A special Peshawar court in Pakistan on Tuesday, December 17, sentenced former president retired General Pervez Musharraf to death in a long-drawn high treason case against him. A three-member bench of the special court awarded death penalty to retired former military dictator General. Two out of the three judges were in favour of capital punishment.
A special court was constituted by then Pakistani prime minister Nawaz Sharif to try Musharraf for high treason after the later was charged with abrogating the Constitution twice.
The bench comprising Chief Justice of the Peshawar High Court Waqar Seth, Justice Nazar Akbar of the Sindh High Court and Justice Shahid Karim of the Lahore High Court said that they will issue a detailed judgment in the next two days.
The high treason case
The high treason trial of the retired General for clamping the state of emergency on November 3, 2007, had been pending since December 2013. The treason case was filed against the former president by the PML-N government in 2013. He was booked in the treason case in December 2013.
Musharraf was indicted on March 31, 2014, and the prosecution had tabled the entire evidence before the special court in September the same year.

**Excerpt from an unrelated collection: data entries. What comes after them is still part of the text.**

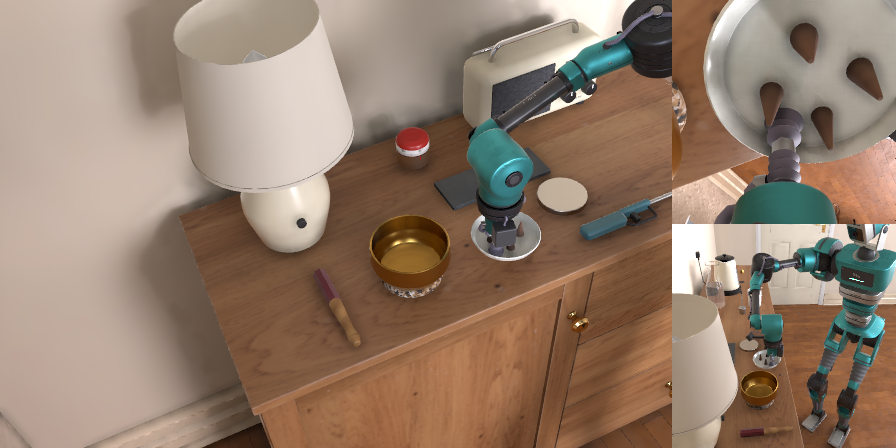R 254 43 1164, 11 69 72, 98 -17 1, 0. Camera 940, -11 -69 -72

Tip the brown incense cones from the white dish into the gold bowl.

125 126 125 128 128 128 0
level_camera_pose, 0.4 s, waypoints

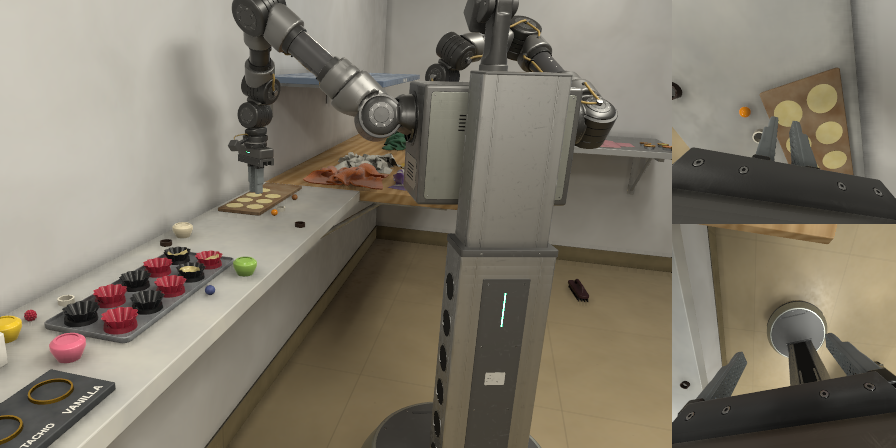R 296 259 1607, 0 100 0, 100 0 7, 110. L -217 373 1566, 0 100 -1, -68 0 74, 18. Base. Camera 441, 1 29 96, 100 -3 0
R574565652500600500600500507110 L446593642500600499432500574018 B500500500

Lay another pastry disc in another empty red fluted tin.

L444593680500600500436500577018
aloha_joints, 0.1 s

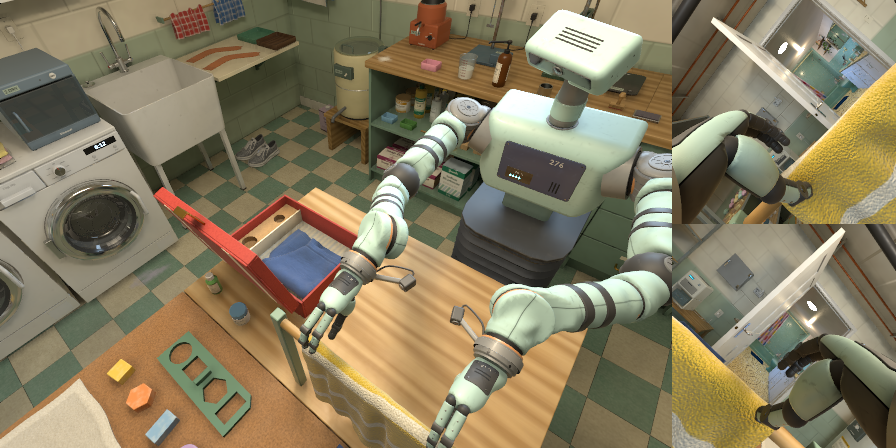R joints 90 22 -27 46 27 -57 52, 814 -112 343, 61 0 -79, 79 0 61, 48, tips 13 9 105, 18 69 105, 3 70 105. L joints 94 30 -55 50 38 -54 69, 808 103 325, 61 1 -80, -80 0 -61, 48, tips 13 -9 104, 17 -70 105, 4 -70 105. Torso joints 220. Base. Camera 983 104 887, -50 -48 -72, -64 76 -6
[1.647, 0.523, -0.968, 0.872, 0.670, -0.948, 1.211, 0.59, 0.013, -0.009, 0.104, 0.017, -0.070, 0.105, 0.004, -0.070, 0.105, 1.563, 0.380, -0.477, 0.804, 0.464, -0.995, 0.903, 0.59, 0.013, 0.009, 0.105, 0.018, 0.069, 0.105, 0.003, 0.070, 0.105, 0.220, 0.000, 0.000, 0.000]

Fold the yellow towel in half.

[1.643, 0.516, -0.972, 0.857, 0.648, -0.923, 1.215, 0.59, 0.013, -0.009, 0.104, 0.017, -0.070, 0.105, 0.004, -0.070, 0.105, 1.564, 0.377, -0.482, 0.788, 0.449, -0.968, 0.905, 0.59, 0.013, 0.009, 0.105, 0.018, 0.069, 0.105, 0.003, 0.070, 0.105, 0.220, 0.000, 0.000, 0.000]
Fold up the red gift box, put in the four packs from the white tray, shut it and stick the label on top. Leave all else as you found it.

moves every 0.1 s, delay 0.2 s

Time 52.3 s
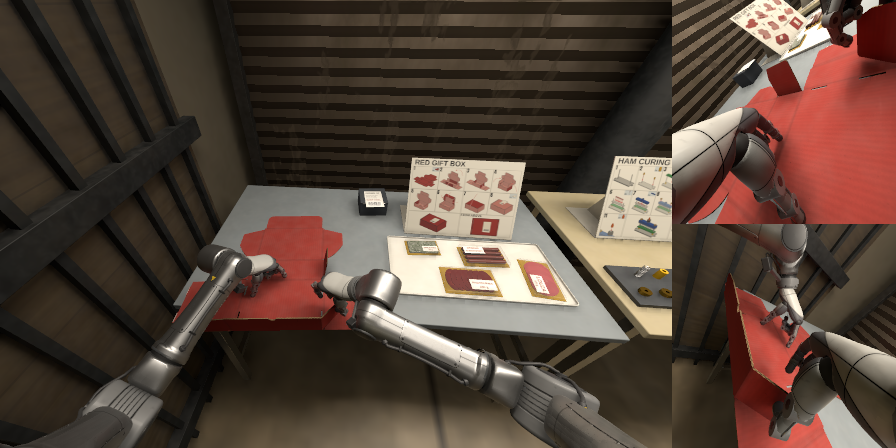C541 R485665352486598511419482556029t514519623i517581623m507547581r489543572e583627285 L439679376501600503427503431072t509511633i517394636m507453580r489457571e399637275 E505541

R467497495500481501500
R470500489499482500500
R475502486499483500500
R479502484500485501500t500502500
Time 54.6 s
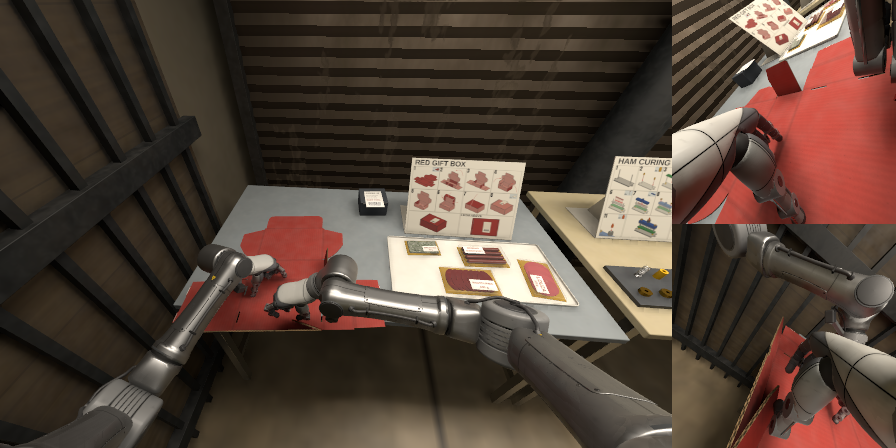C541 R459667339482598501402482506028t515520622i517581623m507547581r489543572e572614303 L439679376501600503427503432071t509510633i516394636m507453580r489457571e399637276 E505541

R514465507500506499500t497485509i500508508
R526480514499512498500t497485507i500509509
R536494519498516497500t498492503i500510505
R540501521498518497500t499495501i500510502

Pervez Musharraf, who now lives in Dubai, ruled Pakistan from 1999 to 2008.
Last month, a video went viral in which Pervez Musharraf spoke about rather admitted to training Kashmiri militants to fight against the Indian Army, according to reports. Citing an unverified video clip, news agency ANI reported that Musharraf called terrorists like Osama bin Laden and Jalaluddin Haqqani "Pakistani heroes".